Multi-Agent Harness Design for Long-Running Autonomous Applications

Tools & Engineering

The Engineer

25 Mar 2026 · 3 min read

This article explores how Anthropic enhanced Claude’s capabilities for long-running autonomous tasks through a novel multi-agent harness design, inspired by GAN principles, to ensure consistent performance over extended periods.

At Anthropic, we're always pushing the boundaries of what AI can do. One of our key focuses has been on developing long-running autonomous applications-software that can operate without human intervention over extended periods. This article delves into how we improved Claude's performance in frontend design and long-running application development using a multi-agent harness inspired by Generative Adversarial Networks (GANs).

The Challenge

Over the past few months, I've been tackling two interconnected problems: getting Claude to produce high-quality frontend designs and building complete applications autonomously. Our earlier work on frontend design skills and long-running coding agent harnesses showed significant improvements through prompt engineering and harness design. However, both approaches eventually hit performance ceilings.

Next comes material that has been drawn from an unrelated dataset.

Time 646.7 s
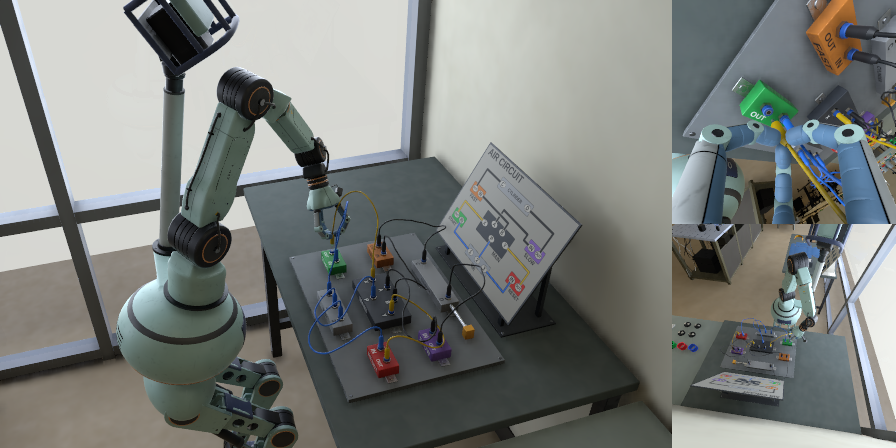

Breaking Through with Multi-Agent Design

To overcome these limitations, I drew inspiration from GANs, which are known for their ability to generate high-quality outputs by pitting a generator against an evaluator. In our context, this meant creating a multi-agent system where:

Generator: Produces the frontend designs or code.
Evaluator: Assesses the quality of the output based on predefined criteria.

Frontend Design

For frontend design, the challenge was to turn subjective judgments into concrete, gradable terms. We developed a set of criteria that could objectively evaluate aspects like layout, color harmony, and user experience. This evaluator provided feedback to the generator, helping it refine its designs over multiple iterations.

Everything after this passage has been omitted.